Wunsch, Frank

20 Bluesstücke

für Klavier

Rubrik: Noten
Verlag/Label: Schott, Mainz 2019
erschienen in: üben & musizieren 5/2019 , Seite 63

Ein Easy Blues steht am Anfang, in klarem C-Dur gehalten, nicht schnell und „leicht swingend“ vorzutragen. Pianistisch gibt er sich anspruchslos und konfrontiert den Spieler ganz demonst­rativ mit dem zwölftaktigen Blues-Schema und seiner traditionellen Akkordfolge aus erster, vierter und fünfter Stufe der Grundtonart. So naiv, wie dieser Start wohl bewusst gesetzt ist, bleibt Frank Wunschs Sammlung von 20 Bluesstücken (die tatsächlich dank einer Bonusnummer am Schluss 21 Nummern umfasst) freilich nicht. Als mehr oder minder freie Variationen über den Blues begegnen uns die folgenden Stücke in vielfacher formaler und harmonischer Weitung und Wandlung des Modells.
Frank Wunsch ist klassisch ausgebildeter Pianist, bei Günther Faber und Alfons Kontarsky, doch von vornherein mit einer Neigung zum Jazz.

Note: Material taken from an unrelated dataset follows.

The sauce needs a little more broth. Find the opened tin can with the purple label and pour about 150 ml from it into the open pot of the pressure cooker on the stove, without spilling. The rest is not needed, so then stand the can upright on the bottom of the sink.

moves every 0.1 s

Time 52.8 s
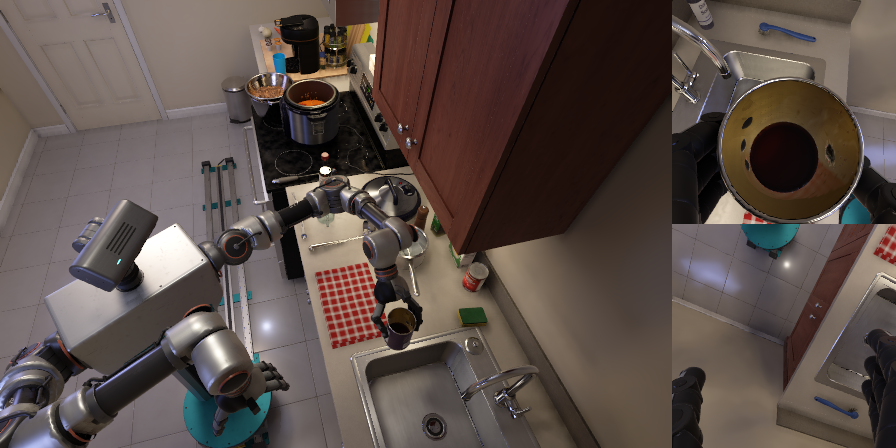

Diese Neigung ließ ihn in vielen Jazz-Formationen mitmusizieren und brachte ihm Lehraufträge sowie später eine Professur im Studiengang Jazz an der Hochschule für Musik und Tanz Köln ein. Auch als Komponist ist Frank Wunsch schon vielfach hervorgetreten, darunter mit den didaktischen Werken Blues Time und Blues For Two für den Klavierunterricht.
An diese Vorgängersammlungen schließt der eben erschienene Band an: die 20 Bluesstücke, die in zwangloser Folge ab den 1980er Jahren entstanden sind und als jüngsten Beitrag einen im Februar 2019 komponierten Blauen Nachmittag enthalten. Leicht bis mittelschwer sind die einzelnen, maximal zwei Druckseiten umfassenden Nummern gehalten. Rhythmisch selten komplexer, dafür gelegentlich mit harmonischen Wendungen versehen, die nicht nur „blue“, sondern schon „dark blue“ anmuten. Fast alles ist auch mit kleineren Händen zu bewältigen, nur wenige Male erscheinen einige weite Griffe in der ­linken Hand.
Viele der Stücke huldigen im Titel und wohl auch in ­stilistischen Anspielungen bekannten Jazz-Musikern wie dem Saxofonisten John Coltrane, dem „Vater des Stride Pianos“ James P. Johnson, anderen Jazzpianisten wie Ramsey Lewis, George Shearing und Bobby Timmons oder dem Avantgardisten Eric Allan Dolphy, dem der Autor einen rhythmisch ­vertrackten „abstrakten Blues“ widmet. Doch auch George Gershwin darf sich in die Schar der Vorbilder einreihen (mit einer Anspielung auf dessen Rhapsody in Blue) und Erik Satie, dessen Gnossienne Nr. 1 mitten in „dezent swingender“ Bewegung in „geraden Achteln“ zitiert wird.
Vergnüglich ist es, wie Wunsch fantasievoll auch sonst immer wieder Brücken zwischen dem Blues und anderen musikalischen Genres baut. Folklore von der Grünen Insel scheint im Irish Blue deutlich durch, und die Nr. 13 Blues Invention beginnt tatsächlich wie eine zweistimmige Bach’sche Invention, die dann in der zweiten Hälfte des Stücks wiederholt, aber dabei harmonisch ausgefüllt wird.